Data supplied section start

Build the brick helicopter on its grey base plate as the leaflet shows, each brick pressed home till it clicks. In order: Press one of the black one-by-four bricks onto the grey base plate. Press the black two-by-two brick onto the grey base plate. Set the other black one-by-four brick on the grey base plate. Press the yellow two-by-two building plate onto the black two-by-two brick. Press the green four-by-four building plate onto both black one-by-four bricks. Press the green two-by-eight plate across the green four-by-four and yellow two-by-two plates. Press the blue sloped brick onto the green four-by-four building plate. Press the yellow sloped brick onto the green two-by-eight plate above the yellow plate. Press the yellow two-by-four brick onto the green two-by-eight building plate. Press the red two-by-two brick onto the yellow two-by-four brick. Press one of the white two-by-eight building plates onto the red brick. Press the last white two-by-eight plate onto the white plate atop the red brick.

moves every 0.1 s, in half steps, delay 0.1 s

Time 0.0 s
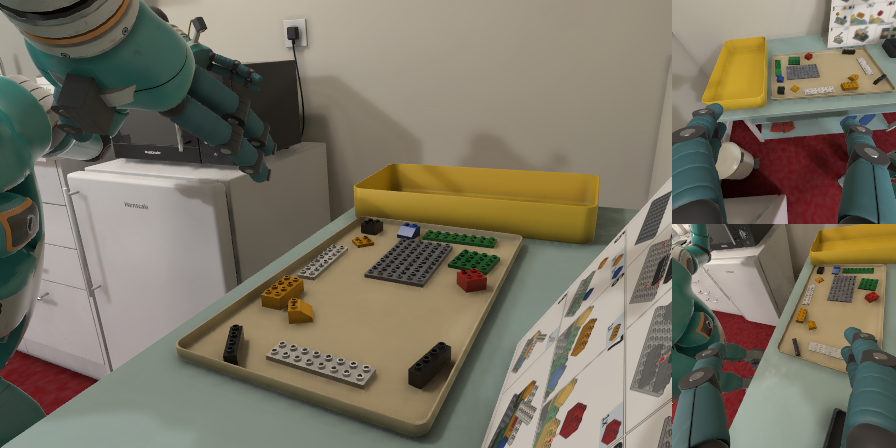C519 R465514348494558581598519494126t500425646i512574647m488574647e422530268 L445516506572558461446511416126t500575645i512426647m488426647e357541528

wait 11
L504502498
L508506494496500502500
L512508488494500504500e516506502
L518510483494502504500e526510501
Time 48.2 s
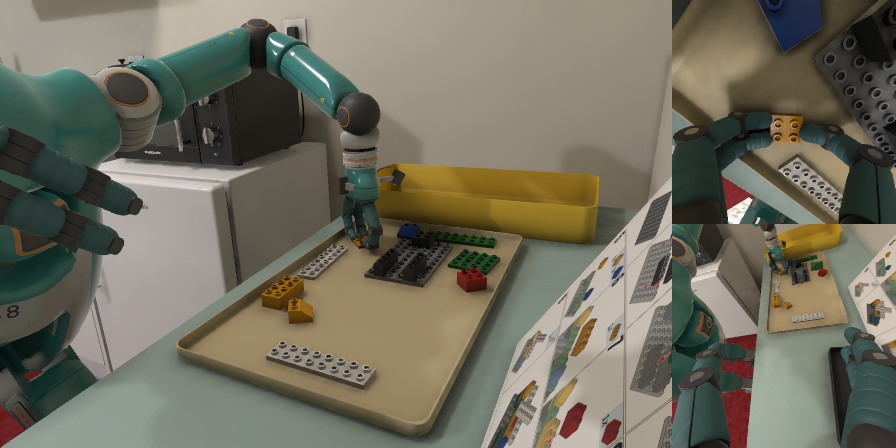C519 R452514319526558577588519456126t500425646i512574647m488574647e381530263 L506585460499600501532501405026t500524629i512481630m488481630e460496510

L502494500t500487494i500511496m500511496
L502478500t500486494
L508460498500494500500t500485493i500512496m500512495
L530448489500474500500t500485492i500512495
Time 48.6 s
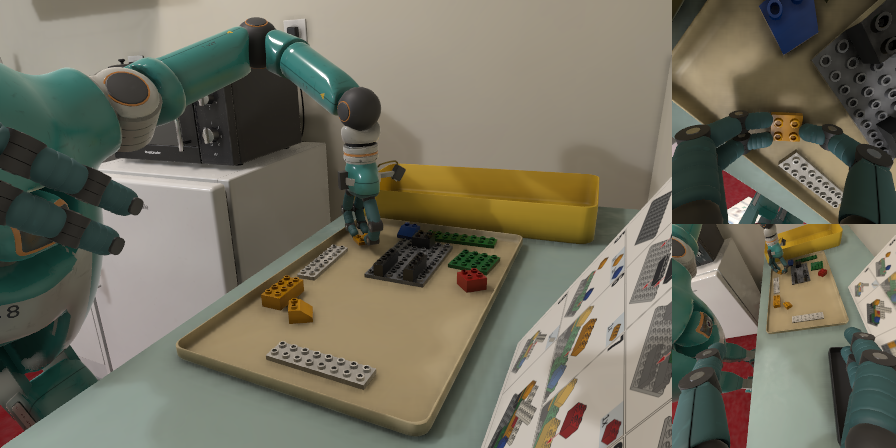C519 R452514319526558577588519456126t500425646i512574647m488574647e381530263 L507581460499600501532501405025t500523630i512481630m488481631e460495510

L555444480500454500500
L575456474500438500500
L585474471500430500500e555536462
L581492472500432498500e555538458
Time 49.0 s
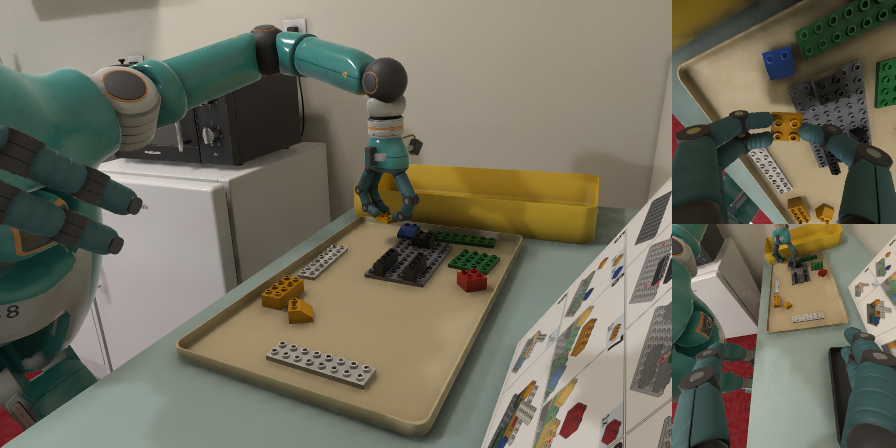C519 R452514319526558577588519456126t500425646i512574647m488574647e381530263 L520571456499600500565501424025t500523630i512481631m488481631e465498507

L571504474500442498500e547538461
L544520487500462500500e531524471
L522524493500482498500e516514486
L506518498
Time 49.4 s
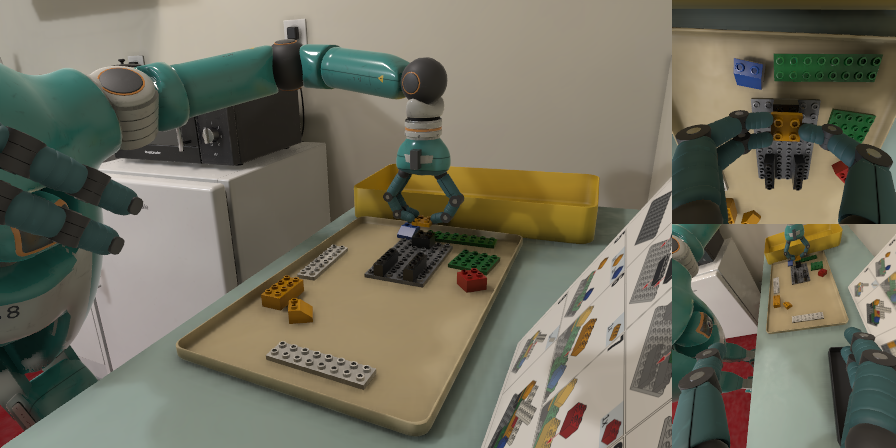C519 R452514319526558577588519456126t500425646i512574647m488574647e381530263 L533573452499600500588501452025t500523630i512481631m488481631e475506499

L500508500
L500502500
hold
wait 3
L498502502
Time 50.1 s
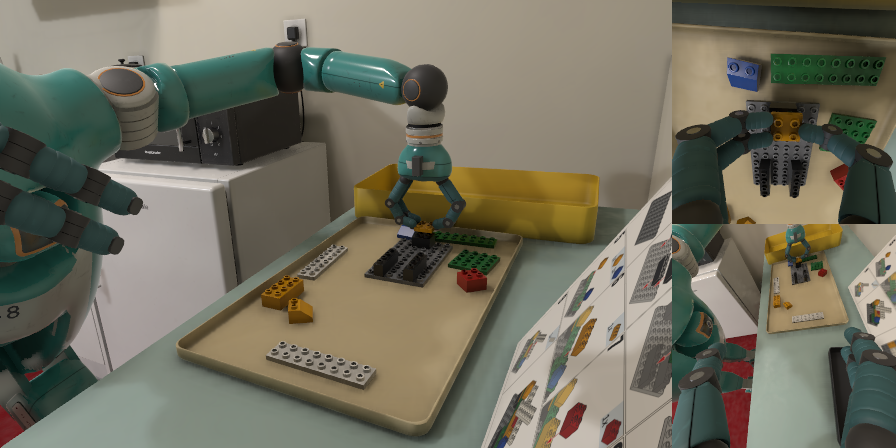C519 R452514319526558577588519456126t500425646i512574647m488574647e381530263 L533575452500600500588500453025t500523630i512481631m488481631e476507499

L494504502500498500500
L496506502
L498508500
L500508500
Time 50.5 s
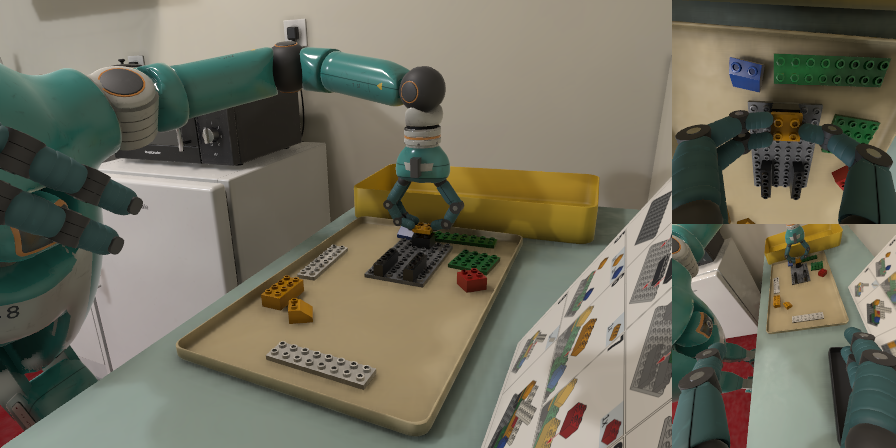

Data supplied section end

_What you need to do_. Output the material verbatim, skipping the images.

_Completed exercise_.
Build the brick helicopter on its grey base plate as the leaflet shows, each brick pressed home till it clicks. In order: Press one of the black one-by-four bricks onto the grey base plate. Press the black two-by-two brick onto the grey base plate. Set the other black one-by-four brick on the grey base plate. Press the yellow two-by-two building plate onto the black two-by-two brick. Press the green four-by-four building plate onto both black one-by-four bricks. Press the green two-by-eight plate across the green four-by-four and yellow two-by-two plates. Press the blue sloped brick onto the green four-by-four building plate. Press the yellow sloped brick onto the green two-by-eight plate above the yellow plate. Press the yellow two-by-four brick onto the green two-by-eight building plate. Press the red two-by-two brick onto the yellow two-by-four brick. Press one of the white two-by-eight building plates onto the red brick. Press the last white two-by-eight plate onto the white plate atop the red brick.

moves every 0.1 s, in half steps, delay 0.1 s

Time 0.0 s
C519 R465514348494558581598519494126t500425646i512574647m488574647e422530268 L445516506572558461446511416126t500575645i512426647m488426647e357541528

wait 11
L504502498
L508506494496500502500
L512508488494500504500e516506502
L518510483494502504500e526510501
Time 48.2 s
C519 R452514319526558577588519456126t500425646i512574647m488574647e381530263 L506585460499600501532501405026t500524629i512481630m488481630e460496510

L502494500t500487494i500511496m500511496
L502478500t500486494
L508460498500494500500t500485493i500512496m500512495
L530448489500474500500t500485492i500512495
Time 48.6 s
C519 R452514319526558577588519456126t500425646i512574647m488574647e381530263 L507581460499600501532501405025t500523630i512481630m488481631e460495510

L555444480500454500500
L575456474500438500500
L585474471500430500500e555536462
L581492472500432498500e555538458
Time 49.0 s
C519 R452514319526558577588519456126t500425646i512574647m488574647e381530263 L520571456499600500565501424025t500523630i512481631m488481631e465498507

L571504474500442498500e547538461
L544520487500462500500e531524471
L522524493500482498500e516514486
L506518498
Time 49.4 s
C519 R452514319526558577588519456126t500425646i512574647m488574647e381530263 L533573452499600500588501452025t500523630i512481631m488481631e475506499

L500508500
L500502500
hold
wait 3
L498502502
Time 50.1 s
C519 R452514319526558577588519456126t500425646i512574647m488574647e381530263 L533575452500600500588500453025t500523630i512481631m488481631e476507499

L494504502500498500500
L496506502
L498508500
L500508500
Time 50.5 s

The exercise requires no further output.